Q&A: Bocanova’s Rick Hackett

Oakland, CA – In the September issue of Diablo Magazine, reporter Ethan Fletcher caught up with Rick Hackett, co-owner with wife Meredith Melville, of Bocanova, Jack London Square’s latest upscale restaurant to open.

Tell me a little about the “Pan American cuisine” concept for the restaurant?
I wanted to draw inspiration mainly from South America, Latin America, and Mexico, but I wanted to include North America and California, but to heighten the spice level a little bit. Not real spicy, I can’t eat real spicy food, but this is a different kind of spice from these peppers that just give you some heat in your mouth.
I really wanted to reacquaint people with how the new world ingredients really influenced cuisine.
Can you give an example?
The tomato, potatoes, that’s from Peru, corn is from the Americas. European cuisines have really taken ownership of those ingredients. You’ve got the spicy peppers and sweet peppers, they all started here.

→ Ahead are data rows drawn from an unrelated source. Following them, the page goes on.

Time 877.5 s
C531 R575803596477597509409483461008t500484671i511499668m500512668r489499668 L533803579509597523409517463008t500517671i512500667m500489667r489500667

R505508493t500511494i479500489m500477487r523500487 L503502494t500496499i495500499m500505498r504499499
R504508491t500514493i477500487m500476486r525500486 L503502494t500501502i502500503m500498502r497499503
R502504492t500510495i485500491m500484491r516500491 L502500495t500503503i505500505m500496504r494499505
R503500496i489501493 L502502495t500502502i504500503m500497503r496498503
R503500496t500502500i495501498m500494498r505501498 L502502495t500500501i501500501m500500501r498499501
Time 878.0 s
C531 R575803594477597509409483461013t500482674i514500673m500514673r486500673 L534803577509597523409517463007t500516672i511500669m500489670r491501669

Is that where your expertise lies?
Not exactly, but for the last ten years, in the kitchens that I run, it’s been all Latino cooks. So when they cook for staff meal or family meal, you can see their influence. I’m classically trained, so when I teach them technique then they apply that to their old recipes and what they’re familiar with, it comes out with a little bit more sophistication and it comes out really well. At Market Bar, I have a Peruvian soux chef, cooks form El Salvador, Costa Rica, Nicaragua, a lot of Mexicans, it’s very varied.
It seems like there is a lot of momentum when it comes to South and Central American cuisine?
I think there’s a lot of interest there. It might not come true, but I said as many as 15 years ago that Mexican food should be elevated to one of the higher cuisines because if you get beyond the burritos and tacos and street food, it’s a pretty complex cuisine, the different moles, the salsas, the ceviches, it’s pretty varied. Then when you get down to Argentina it’s basically steak, meat on the grill, which we’ll have too.
Why the move to Jack London Square?
Jack London Market right here. I believe in what they’re doing, they’ve had a vision and they’ve stuck to it. My one concern in doing this, is I didn’t want them to sell out if they couldn’t lease the spaces and I didn’t want all of a sudden to be stuck next to a chain restaurant. They’re committed. I know the chef going in there and I know the person who is going in next to me, and they’re all quality people. I’m already buying from the butcher who’s going into the market.
I think what they’re trying to do is create this concentration of market, restaurants, and food vendors, wine and cheese shops, that want to be local, sustainable, and organic. I think at one point they used the term food mecca and I bought into that and I think it can really work here. I live in Oakland, and I think what turned me around was when they opened up the Whole Foods (near Lake Merritt), that told me that the people in Oakland are rally hungry for this and just look at all the great new restaurants opening up. I think Oakland is going to blossom, plus it’s cheaper to do business here.